That we have a housing crisis is beyond dispute, with home ownership falling and out of the reach of many, rents at record levels and rising faster than wages, 5 million in the queue for social housing, homelessness rising every year since this Government came to power, families in bed and breakfast accommodation at a 10-year high and rough sleeping up by a third. We should probably acknowledge the plethora of measures that the Government have initiated, but these cannot mask the paucity of delivery and lack of progress. Just 42,380 affordable homes were provided in 2012-13—a decrease of 26% on the previous year. In the social rented sector, just 24,550 were provided—a decrease of 36%. Overall, there were only 135,000 total completions, in comparison to the 219,000 delivered in 2006-07. Even that, of course, was substantially below the more than 350,000 achieved in the mid-1960s, when Harold Wilson was trumping Harold Macmillan.

Our briefing pack includes TCPA estimates of housing need and demand through to 2031, which extend the official projections. Whatever challenge might be made to these figures, they must surely show the broad order of magnitude of what is needed: just fewer than 5 million newly arising households in England, of which 1.5 million are estimated to be in the social sector, with a concentration in London, the south-east and the east. It will be interesting to see whether HS2 will reorientate some of that, let alone the prospect of an airport in the Thames estuary. This amounts to an annual increase in the order of 243,000, including 78,000 in the social sector—a huge challenge to any Government.

What would we do? For a start, we would be looking to build at least 200,000 homes a year by 2020. We continue to support the IMF in urging the bringing forward of £10 billion of infrastructure spending this year and next.
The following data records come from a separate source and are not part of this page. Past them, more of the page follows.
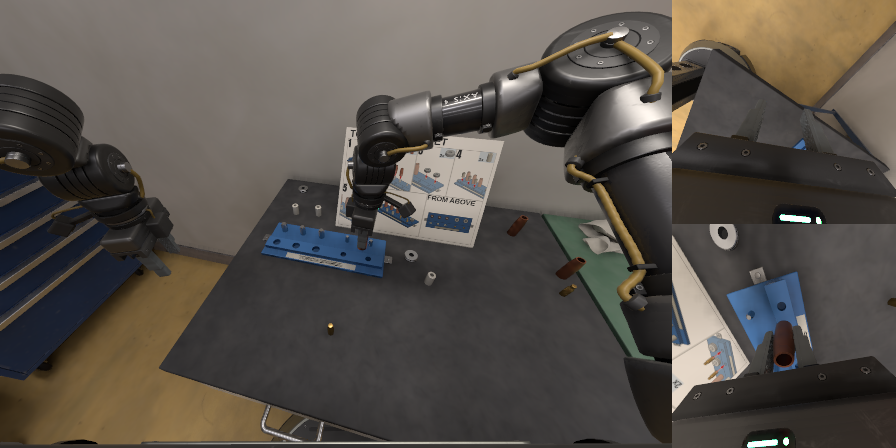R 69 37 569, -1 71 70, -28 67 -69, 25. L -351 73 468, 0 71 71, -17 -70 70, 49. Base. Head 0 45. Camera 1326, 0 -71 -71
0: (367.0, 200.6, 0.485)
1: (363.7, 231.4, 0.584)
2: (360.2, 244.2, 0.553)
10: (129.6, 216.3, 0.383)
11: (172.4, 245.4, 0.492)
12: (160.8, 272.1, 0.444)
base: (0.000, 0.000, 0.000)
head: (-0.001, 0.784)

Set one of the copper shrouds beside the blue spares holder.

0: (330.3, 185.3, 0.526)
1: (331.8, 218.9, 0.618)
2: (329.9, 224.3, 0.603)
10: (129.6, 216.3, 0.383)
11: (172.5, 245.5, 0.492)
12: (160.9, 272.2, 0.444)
A housing commission chaired by Sir Michael Lyons is drawing up a road map to help delivery of our ambition by looking to: reform the housing revenue account to produce a more flexible system that enables councils to build; give local authorities that want to expand a right to grow, with access to a fast-track process to resolve disputes with neighbours, something which is frustrating housing development; give councils proper compulsory purchase powers to tackle land hoarding; and ensure that when public land is given over to housebuilding, a proportion goes to smaller firms and custom builders. We also plan to offer a package of incentives to support a new generation of new towns and garden cities. That is perhaps where we can build the cross-party consensus that my noble friend Lady Ford rightly promotes. Whether there is a consensus or not, we would certainly abolish the wretched bedroom tax. Under the previous Labour Government, nearly 2 million more homes were built in England, including 500,000 affordable homes. More needs to be done next time.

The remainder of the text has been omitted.